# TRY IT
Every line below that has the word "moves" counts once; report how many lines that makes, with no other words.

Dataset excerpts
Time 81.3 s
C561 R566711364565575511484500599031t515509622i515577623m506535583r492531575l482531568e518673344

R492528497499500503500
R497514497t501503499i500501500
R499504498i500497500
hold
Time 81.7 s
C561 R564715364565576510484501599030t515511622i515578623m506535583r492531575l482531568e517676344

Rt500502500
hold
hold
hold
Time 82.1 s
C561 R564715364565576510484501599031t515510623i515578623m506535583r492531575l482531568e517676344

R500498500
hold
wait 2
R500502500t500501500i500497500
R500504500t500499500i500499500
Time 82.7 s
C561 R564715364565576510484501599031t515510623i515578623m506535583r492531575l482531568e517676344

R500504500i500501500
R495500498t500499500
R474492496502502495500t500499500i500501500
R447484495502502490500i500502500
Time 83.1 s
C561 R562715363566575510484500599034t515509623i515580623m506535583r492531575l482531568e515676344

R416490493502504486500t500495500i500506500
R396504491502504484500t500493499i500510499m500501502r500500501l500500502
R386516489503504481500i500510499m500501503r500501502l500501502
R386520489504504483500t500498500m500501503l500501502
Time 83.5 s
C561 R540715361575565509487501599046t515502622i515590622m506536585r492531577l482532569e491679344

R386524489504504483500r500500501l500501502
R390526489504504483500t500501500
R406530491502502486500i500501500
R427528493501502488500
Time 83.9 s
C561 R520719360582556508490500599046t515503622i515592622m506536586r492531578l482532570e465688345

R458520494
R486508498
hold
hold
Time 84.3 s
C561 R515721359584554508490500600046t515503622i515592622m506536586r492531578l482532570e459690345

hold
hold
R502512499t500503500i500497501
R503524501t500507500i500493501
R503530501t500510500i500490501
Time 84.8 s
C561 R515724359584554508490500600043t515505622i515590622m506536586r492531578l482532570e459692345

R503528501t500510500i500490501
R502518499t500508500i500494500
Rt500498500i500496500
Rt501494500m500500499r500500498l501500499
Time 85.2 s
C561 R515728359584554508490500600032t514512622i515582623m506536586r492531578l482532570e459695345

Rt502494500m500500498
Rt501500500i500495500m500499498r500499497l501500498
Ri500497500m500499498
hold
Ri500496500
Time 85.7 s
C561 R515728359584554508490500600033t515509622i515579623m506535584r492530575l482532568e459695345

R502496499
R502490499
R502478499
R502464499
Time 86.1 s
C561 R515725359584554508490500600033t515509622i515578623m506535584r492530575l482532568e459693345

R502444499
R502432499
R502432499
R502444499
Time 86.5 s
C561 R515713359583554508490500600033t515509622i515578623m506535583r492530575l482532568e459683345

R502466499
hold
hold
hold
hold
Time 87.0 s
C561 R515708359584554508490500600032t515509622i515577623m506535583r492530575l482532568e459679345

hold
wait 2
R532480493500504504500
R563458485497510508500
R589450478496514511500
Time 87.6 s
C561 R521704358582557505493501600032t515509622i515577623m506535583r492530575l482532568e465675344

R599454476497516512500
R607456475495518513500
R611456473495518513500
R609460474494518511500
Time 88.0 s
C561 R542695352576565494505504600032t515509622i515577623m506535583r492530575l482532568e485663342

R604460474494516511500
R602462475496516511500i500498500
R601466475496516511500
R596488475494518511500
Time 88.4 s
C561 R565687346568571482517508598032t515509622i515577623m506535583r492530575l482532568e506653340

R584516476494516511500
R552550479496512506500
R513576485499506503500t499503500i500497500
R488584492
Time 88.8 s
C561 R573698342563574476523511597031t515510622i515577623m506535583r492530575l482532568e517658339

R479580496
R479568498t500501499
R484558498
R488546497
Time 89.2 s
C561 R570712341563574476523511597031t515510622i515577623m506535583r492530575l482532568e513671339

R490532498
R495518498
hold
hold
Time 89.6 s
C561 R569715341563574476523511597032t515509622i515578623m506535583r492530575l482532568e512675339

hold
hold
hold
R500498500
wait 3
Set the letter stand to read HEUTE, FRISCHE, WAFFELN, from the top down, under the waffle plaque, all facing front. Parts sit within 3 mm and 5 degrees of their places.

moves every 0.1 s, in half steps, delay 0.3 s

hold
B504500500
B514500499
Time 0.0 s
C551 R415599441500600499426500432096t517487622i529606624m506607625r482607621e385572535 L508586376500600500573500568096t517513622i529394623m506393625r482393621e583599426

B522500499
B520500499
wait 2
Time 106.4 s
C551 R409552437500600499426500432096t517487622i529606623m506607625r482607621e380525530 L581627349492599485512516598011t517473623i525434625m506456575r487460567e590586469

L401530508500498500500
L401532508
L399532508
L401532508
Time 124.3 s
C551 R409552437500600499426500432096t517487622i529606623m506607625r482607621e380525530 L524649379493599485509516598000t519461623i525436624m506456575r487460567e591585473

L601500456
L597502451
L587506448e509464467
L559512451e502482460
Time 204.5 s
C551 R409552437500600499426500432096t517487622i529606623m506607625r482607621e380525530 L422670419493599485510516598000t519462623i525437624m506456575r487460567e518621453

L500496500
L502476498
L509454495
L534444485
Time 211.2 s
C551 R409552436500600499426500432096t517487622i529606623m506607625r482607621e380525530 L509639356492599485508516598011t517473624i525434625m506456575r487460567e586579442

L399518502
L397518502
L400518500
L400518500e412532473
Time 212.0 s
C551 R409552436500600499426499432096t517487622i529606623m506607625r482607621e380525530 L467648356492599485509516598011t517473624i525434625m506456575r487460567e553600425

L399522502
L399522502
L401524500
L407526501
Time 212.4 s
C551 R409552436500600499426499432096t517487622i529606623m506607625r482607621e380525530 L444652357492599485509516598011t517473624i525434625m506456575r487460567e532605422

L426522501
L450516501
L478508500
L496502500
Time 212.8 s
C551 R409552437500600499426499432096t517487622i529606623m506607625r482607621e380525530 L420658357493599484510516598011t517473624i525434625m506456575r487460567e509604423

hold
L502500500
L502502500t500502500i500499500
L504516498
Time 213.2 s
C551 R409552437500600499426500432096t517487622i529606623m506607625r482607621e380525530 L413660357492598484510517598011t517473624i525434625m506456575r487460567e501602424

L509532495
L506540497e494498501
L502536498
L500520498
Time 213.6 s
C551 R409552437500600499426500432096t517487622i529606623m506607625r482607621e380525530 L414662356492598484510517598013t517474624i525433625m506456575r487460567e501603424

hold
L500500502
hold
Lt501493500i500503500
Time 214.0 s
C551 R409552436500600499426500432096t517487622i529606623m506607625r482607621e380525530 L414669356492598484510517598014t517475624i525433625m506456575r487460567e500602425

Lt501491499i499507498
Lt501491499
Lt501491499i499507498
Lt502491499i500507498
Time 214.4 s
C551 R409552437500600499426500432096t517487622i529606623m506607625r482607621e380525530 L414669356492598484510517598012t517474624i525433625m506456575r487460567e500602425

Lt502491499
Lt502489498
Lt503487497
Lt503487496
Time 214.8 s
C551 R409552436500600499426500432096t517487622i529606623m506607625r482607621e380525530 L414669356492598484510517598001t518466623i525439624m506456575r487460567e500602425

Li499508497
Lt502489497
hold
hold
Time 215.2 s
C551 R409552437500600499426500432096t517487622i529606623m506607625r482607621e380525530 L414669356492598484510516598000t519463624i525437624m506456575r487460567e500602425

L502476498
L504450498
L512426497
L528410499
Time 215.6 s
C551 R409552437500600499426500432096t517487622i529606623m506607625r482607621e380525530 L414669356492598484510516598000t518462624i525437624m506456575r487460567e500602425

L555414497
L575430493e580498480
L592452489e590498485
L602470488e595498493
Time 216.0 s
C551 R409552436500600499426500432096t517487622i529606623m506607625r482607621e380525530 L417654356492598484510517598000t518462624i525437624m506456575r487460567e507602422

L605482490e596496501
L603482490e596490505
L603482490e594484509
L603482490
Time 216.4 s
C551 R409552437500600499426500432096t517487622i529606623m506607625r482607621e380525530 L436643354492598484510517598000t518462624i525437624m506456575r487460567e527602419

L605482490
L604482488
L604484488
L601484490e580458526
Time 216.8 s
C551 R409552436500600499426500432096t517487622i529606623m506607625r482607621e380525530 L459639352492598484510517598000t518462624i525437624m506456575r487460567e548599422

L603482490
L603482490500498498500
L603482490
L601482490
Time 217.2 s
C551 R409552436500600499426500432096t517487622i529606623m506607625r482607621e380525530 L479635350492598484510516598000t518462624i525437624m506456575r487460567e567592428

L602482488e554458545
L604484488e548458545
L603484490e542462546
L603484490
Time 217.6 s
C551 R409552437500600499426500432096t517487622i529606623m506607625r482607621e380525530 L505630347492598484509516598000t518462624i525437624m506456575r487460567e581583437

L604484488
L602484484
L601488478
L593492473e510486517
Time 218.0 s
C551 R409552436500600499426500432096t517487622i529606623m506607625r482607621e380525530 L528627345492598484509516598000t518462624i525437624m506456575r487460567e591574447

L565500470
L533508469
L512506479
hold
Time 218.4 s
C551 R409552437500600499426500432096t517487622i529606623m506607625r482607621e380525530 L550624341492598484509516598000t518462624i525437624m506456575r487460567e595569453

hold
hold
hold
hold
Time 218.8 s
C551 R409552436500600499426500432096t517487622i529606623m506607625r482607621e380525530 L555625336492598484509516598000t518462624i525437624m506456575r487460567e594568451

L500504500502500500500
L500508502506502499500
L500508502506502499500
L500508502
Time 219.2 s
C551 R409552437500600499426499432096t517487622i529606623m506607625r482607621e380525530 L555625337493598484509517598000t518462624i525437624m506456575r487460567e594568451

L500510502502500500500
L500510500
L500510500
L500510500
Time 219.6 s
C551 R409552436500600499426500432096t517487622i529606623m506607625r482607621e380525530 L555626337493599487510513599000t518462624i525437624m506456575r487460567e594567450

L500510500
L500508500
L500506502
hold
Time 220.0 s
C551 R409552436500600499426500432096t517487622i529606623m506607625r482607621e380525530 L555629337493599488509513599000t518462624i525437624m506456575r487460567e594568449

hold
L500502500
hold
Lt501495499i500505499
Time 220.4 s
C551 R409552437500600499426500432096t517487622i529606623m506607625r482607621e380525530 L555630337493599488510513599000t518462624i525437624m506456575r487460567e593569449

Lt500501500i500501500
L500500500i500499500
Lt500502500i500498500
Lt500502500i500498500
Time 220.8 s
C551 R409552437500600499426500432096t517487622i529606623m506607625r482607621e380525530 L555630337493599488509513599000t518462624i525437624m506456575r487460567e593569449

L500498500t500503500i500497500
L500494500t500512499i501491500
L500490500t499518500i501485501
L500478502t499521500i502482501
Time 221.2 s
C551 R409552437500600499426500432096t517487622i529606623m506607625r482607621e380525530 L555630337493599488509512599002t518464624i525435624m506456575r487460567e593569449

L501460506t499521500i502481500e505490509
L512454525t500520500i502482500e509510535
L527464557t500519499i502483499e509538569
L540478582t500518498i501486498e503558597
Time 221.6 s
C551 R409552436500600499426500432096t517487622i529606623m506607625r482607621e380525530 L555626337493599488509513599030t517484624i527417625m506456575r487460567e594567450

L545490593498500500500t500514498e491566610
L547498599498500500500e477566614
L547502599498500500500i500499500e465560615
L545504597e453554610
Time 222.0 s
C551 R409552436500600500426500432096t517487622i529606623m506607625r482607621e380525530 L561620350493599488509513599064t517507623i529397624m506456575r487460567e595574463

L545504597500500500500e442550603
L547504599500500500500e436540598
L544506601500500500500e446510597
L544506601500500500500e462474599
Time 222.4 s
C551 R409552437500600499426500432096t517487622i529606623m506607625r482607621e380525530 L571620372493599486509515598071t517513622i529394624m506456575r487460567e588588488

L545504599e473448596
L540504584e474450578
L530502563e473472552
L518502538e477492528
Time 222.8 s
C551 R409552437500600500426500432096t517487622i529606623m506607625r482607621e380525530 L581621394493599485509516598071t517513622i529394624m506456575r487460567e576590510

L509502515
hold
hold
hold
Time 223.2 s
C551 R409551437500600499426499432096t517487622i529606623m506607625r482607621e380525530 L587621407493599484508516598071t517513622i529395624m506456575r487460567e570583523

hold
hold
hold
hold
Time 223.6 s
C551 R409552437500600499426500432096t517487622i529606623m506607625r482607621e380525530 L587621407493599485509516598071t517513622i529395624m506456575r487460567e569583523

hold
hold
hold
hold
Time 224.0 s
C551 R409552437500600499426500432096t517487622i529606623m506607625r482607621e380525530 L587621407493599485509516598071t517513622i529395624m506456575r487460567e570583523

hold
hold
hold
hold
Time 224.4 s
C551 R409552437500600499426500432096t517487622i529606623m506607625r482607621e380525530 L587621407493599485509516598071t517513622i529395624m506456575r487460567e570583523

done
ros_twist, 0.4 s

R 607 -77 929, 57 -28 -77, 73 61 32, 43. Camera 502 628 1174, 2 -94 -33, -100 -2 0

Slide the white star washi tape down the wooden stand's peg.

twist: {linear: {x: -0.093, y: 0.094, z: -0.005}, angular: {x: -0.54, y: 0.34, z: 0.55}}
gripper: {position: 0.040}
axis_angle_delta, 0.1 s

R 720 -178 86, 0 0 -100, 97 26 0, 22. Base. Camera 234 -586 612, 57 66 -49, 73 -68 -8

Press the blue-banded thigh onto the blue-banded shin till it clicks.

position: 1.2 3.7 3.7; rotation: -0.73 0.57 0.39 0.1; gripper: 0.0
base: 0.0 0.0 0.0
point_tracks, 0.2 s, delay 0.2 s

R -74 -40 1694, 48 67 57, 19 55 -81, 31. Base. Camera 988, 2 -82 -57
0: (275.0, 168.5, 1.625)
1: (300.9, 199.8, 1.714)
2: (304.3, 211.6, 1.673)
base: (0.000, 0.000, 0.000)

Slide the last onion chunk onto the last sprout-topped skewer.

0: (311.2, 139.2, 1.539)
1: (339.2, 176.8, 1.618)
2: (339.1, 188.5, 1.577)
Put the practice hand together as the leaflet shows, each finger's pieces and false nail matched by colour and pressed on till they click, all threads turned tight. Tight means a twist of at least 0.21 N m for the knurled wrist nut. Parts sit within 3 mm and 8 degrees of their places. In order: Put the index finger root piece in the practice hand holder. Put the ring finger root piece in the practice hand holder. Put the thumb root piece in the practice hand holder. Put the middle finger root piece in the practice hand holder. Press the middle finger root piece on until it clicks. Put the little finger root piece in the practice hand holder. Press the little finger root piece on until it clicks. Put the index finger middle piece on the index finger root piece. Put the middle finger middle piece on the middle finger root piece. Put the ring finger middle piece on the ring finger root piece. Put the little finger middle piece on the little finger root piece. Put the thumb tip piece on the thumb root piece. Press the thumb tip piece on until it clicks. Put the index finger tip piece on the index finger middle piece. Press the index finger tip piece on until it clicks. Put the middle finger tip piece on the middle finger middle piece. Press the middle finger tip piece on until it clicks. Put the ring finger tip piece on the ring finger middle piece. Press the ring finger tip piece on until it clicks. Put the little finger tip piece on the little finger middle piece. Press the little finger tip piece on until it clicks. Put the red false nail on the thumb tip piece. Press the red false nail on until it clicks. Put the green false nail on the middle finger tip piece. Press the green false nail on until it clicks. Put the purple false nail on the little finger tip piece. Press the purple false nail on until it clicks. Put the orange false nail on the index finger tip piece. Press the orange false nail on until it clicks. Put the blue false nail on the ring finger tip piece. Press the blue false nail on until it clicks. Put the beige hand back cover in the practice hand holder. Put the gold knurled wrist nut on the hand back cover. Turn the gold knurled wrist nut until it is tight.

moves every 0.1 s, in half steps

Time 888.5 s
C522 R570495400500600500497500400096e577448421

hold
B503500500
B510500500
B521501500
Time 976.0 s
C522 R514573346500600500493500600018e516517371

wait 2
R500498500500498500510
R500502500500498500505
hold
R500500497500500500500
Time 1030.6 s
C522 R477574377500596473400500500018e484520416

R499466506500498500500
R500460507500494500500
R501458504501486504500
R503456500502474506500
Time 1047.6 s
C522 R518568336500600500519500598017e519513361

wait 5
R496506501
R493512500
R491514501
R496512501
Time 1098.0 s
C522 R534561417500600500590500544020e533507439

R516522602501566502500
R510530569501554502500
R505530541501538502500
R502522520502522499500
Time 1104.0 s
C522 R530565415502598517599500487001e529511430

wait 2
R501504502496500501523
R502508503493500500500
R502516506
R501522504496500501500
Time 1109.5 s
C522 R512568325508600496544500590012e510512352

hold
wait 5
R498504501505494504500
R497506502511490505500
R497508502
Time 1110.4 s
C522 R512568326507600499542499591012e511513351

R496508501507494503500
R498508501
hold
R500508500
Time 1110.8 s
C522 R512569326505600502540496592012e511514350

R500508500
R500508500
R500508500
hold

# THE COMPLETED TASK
2